Their similarity to a biological neuron is, however, overstated, and the distance between the two types of neurons is vast.
To begin
with, consider energy efficiency. The Human Brain Project (2023) estimates that
"a human brain uses roughly 20 Watts to work", less than a household
light bulb, while training large-scale AI models requires vastly greater
energy and infrastructure resources.
In the
domain of learning, the brain relies on synaptic plasticity—that is, the
ability to strengthen or weaken connections between neurons depending on joint
activation patterns, modifying synaptic efficacy and the shape of dendritic
spines. As Citri and Malenka (2008:18) summarize, "Synaptic plasticity is
the major mechanism by which experience modifies brain function." It is a
continuous, multimodal, and deeply contextual form of learning that shapes the configuration of our brains in response to our experiences and needs.
AI, by
contrast, learns through statistical optimization: loss functions, gradients,
and rules for adjusting the weights of its artificial neurons, along with other
statistical–mathematical techniques. Its goal is to process large volumes of
data. In the words of LeCun, Bengio, and Hinton (2015:43), "deep learning
allows computational models that are composed of multiple processing layers to
learn representations of data with multiple levels of abstraction."
Although
both systems modify internal connections, AI requires enormous amounts of data,
learns in discrete stages, depends on predefined error functions, and lacks the
kind of innate inductive biases that guide human learning.
Another
superficial similarity is distributed representation: neither the brain nor AI
stores concepts in a single unit. Both generate complex activation patterns that enable AI models to serve as working hypotheses for studying vision,
language, and semantic categorization. However, this functional convergence does
not imply cognitive equivalence. Humans incorporate social context, ethical
intuitions, autobiographical memory, and embodied experience into our cognitive
processes. AI, in contrast, generates outputs based on statistical correlations
with no semantic understanding or subjective experience. As Bender, Gebru,
McMillan-Major, and Mitchell (2021:1) observed, "an LM is a system for
haphazardly stitching together sequences of linguistic forms (…) without any
reference to meaning."
The deepest
difference arises when considering consciousness. In the film Transcendence
(2014), the AI scientist played by Morgan Freeman poses a persistent question
to the advanced AI systems he encounters: "Do you have self-awareness?" This is the
critical boundary: the human brain not only processes information but also
generates emotions, intentionality, and subjective experience. No current AI
model is capable of that. "Conscious access allows us to extract meaning and
reason about it" (Dehaene, 2014:105).
If
biological neurons are so superior to artificial ones, can a person run an AI
algorithm on their neurons? The answer is categorical: no. There are
structural, biological, and computational reasons behind this conclusion.
An
artificial algorithm operates by applying explicit mathematical operations. The brain has neither "mathematical working memory nor an operation register that would allow this, which is why our brain can perform mathematical
operations but with far less precision than AI. We have not develooed "tensors"

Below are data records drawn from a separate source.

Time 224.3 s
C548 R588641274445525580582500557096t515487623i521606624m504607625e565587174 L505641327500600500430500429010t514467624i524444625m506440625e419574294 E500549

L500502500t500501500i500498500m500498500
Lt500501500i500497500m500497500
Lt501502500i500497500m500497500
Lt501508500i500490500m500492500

(a structured way of organizing numbers into multiple dimensions so that AI
models can process them efficiently) "or "matrices" that can be manipulated
with exactness during our biological development, and without them the
computation carried out by AI models is impossible.
If this
were not enough, algorithms operate through ordered steps (basically forward
pass, loss computation, backward pass, and parameter adjustment), whereas brain
dynamics are neither sequential nor deterministic, but massive, parallel, and
continuous, since "the brain is never silent; neuronal activity is
continuous even in the absence of external input" (Buzsáki, 2006:15). Its
activity cannot be paused or arranged into stages. It is not mathematics
but local biochemical rules modulated by neurotransmitters that give order to
neural processing. It is a noisy system (we will return to noise shortly) since
"noise is present at all stages of neural processing and fundamentally
shapes neural function" (Faisal, Selen & Wolpert, 2008:292). In part,
this noise arises from the fact that the human brain "lacks a single central
controlling structure; control is distributed across many interacting regions"
(Sporns, 2011:89), meaning it is a nonlinear system lacking a defined
computational flow, a fixed architecture, or an externally imposed execution
order—all of which are present in AI models.
More
reasons? AI models store information in vectors and matrices, whereas the brain
encodes information in distributed neuronal ensembles, using representations that include
affective behaviors and biologically predetermined responses (e.g., fear) whose weights cannot be explicitly adjusted to achieve predefined
goals.
By
contrast, the brain can learn to simulate cognitive strategies—such as learning
rules, identifying patterns, reinforcing behaviors through trial and error, or
generalizing from examples—which allows it to apply heuristics and behave "as if" it were running an algorithm.
Another
fundamental element is that the basic unit of the brain is an action potential,
which depends on sodium, potassium, calcium, neurotransmitters, temperature,
fatigue, prior history, and multiple interacting variables. In the words of
Kandel, Koester, Mack, and Siegelbaum (2021:14), "the action potential is
the fundamental signal that carries information through the nervous system."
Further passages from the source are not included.